Art. 105. São obrigações do feirante no que se refere ao exercício da atividade:

I – exercer pessoalmente a atividade durante todo o período de realização em todas as feiras para as quais esteja licenciado ; (ADEQUAÇÃO AO ARTIGO 78 )

SUGESTÃO DE EMENDA I – exercer pessoalmente a atividade durante todo o período de realização em todas as feiras para as quais esteja licenciado, exceto nos casos previstos no caput do artigo 78;

Art. 106. É vedado ao feirante no que se refere ao exercício da atividade:

XI – Arrendar, locar, sub-rogar, ceder ou emprestar a terceiros o equipamento ou parte para comercialização, nem mesmo de produtos do mesmo ramo; (ADEQUAÇÃO AO INCISO II DO ARTIGO 102)

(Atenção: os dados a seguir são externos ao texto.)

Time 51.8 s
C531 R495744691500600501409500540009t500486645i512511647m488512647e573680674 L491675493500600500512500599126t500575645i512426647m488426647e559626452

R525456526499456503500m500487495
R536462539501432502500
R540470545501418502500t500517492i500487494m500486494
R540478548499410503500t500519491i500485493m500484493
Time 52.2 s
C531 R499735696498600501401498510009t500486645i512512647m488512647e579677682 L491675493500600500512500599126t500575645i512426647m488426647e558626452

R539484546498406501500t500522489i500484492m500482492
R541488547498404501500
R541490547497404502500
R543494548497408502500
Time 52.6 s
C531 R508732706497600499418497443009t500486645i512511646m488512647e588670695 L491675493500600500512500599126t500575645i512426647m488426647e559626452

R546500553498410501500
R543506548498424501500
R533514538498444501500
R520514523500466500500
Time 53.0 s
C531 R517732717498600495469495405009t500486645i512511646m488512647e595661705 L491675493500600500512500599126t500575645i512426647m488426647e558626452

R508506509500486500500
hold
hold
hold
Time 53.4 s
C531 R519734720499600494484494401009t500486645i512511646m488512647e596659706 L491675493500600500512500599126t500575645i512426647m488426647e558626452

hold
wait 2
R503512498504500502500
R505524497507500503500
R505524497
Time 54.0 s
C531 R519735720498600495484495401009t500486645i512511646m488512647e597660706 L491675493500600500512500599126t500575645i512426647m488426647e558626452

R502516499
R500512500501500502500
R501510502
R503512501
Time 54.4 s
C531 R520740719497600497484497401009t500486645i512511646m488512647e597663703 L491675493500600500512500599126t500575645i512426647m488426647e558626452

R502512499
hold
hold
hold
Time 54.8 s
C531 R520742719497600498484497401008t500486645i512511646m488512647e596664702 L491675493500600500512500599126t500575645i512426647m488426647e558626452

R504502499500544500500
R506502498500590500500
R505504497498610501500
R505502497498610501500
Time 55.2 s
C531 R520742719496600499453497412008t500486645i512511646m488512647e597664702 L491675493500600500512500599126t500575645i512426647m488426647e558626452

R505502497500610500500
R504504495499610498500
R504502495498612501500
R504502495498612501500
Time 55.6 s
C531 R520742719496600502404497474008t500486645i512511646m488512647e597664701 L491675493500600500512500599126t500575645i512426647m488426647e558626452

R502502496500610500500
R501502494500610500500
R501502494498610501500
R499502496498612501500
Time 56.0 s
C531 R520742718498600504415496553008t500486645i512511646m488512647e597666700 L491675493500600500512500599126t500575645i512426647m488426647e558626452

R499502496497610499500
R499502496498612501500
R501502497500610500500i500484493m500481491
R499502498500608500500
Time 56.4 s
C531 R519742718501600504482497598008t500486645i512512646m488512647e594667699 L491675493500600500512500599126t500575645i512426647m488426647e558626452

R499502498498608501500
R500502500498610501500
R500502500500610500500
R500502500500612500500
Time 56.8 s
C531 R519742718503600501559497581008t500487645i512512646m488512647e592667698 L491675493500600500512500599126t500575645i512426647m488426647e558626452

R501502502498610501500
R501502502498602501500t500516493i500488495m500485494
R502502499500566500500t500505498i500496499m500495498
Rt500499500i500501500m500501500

SUGESTÃO DE NOVA REDAÇÃO XI – Arrendar, locar, sub-rogar, ceder ou emprestar a terceiros o equipamento ou parte para comercialização, nem mesmo de produtos do mesmo ramo, exceto para os casos previstos no início II do artigo 102;

Art. 132. Será excluída das matrículas em vigor a figura do preposto, exceto nos casos de afastamento do titular por motivo de saúde devidamente atestado, devendo os titulares das licenças assumirem suas posições à testa de seus equipamentos no prazo de 90 dias da publicação desta Lei. ( ADEQUAÇÃO AO INCISO II DO ARTIGO 78)

SUGESTÃO DE EMENDA Art. 132. Será excluída das matrículas em vigor a figura do preposto, exceto em caso de afastamento por motivo de saúde devidamente atestado, férias, folgas, luto e saída para abastecimento no Ceasa, devidamente comprovados por documentos estabelecidos por portaria secretarial., e somente durante o período do afastamento com porte obrigatório do documento de nomeação, devendo os titulares das licenças assumirem suas posições à testa de seus equipamentos no prazo de 90 dias da publicação desta lei.